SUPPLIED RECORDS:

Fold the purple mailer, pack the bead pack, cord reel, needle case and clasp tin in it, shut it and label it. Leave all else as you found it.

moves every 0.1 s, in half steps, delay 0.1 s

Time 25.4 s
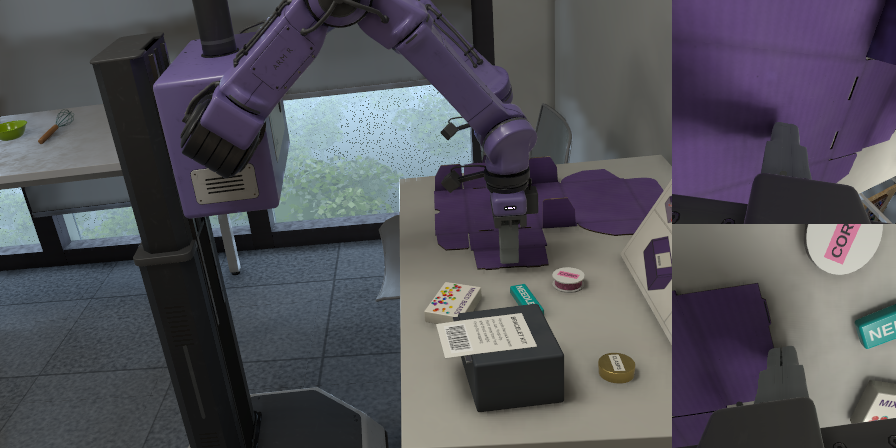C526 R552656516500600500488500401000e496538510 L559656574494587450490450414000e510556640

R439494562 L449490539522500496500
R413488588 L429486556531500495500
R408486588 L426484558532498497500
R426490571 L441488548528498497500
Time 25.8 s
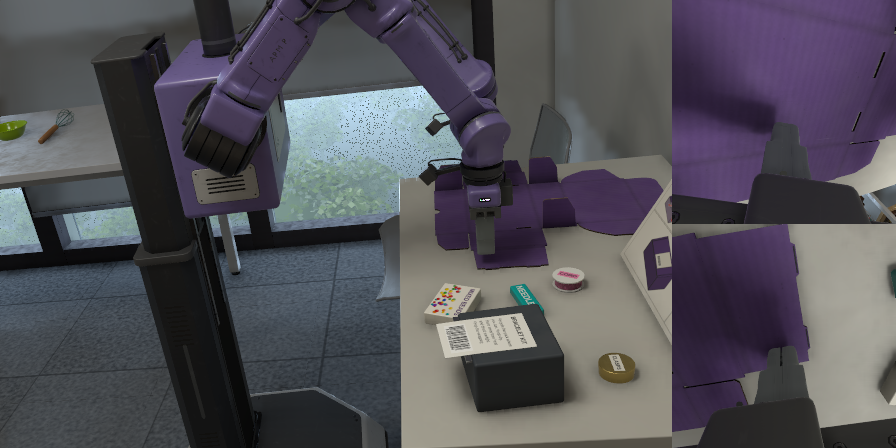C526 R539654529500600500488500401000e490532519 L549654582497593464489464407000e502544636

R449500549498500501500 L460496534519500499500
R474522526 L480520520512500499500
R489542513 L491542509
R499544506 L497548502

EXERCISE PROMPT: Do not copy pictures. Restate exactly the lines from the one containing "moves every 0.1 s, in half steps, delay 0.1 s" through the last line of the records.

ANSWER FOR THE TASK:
moves every 0.1 s, in half steps, delay 0.1 s

Time 25.4 s
C526 R552656516500600500488500401000e496538510 L559656574494587450490450414000e510556640

R439494562 L449490539522500496500
R413488588 L429486556531500495500
R408486588 L426484558532498497500
R426490571 L441488548528498497500
Time 25.8 s
C526 R539654529500600500488500401000e490532519 L549654582497593464489464407000e502544636

R449500549498500501500 L460496534519500499500
R474522526 L480520520512500499500
R489542513 L491542509
R499544506 L497548502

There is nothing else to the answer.